The original search was:
“railway=subway”
*/
[out:json][timeout:25];
// gather results
(
// query part for: “railway=subway”
node["railway"="subway"]({{bbox}});
way["railway"="subway"]({{bbox}});
relation["railway"="subway"]({{bbox}});
/*relation is for "routes", which are not always
well-defined, so I would ignore it*/
);
// print results
out body;
>;
out skel qt;

How to make a map of places of worship in Cook County using OpenStreetMap data

The screenshot shows the configuration you need to find and download places of worship in Cook County, Illinois, using the Overpass Turbo website.

If you’re looking to make a map of churches, mosques, synagogues and other places of worship, you’ll need data.

  • The Yellow Pages won’t help because you can’t download that.
  • And Google Maps doesn’t let you have a slice of their database, either.
  • There’s no open data* for this because churches don’t pay taxes, don’t have business licenses, and aren’t required to register in any way

This where OpenStreetMap (OSM) comes in. It’s a virtual planet that anyone can edit and anyone can have for free.

First we need to figure out what tag people use to identify these places.

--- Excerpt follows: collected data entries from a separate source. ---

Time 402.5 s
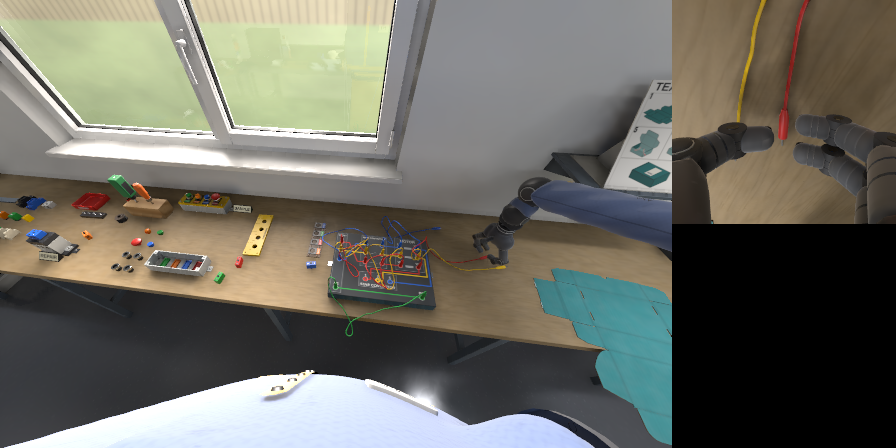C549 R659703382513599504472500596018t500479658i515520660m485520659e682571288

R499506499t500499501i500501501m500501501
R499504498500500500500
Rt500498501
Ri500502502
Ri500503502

Sometimes on OSM there are multiple tags that identify the same kind of place. You should prefer the one that’s either more accurate (and mentioned as such in the wiki) or widespread.

The OSM taginfo website says that editors have added over 1.2 million places of worship to the planet using amenity=place_of_worship.

Now that we know which tag to look for, we need an app that will help us get those places, but only within our desired boundary. Open up Overpass Turbo, which is a website that helps construct calls to the Overpass API, which is one way to find and download data from OSM.

Tutorial

In the default Overpass Turbo query, there’s probably a tag in brackets that says [amenity=drinking_fountain]. Change that to say [amenity=place_of_worship] (without the quotes). Now change the viewport of the map to show only the area in which you want Overpass Turbo to look for these places of worship. In the query this argument is listed as ({{bbox}}).

The map has a search bar to find boundaries (cities, counties, principalities, neighborhoods, etc.) so type in “Cook County” and press Enter. The Cook County in Illinois, United States of America, will probably appear first. Select that one and the map will zoom to show the whole county in the viewport.

Now that we’ve set the tag to [amenity=place_of_worship] and moved the map to show Cook County we can click “Run”. In a few seconds you’ll see a circle over each place of worship.

It’s now simple to download: Click on the “Export” button and click “KML” to be able to load the data into Google Earth, “GeoJSON” to load it into a GIS app like QGIS, or “save GeoJSON to gist” to create an instant map within GitHub.

*You could probably get creative and ask a municipality for a list of certificates of occupancy or building permits that had marked “religious assembly” as the zoning use for the property.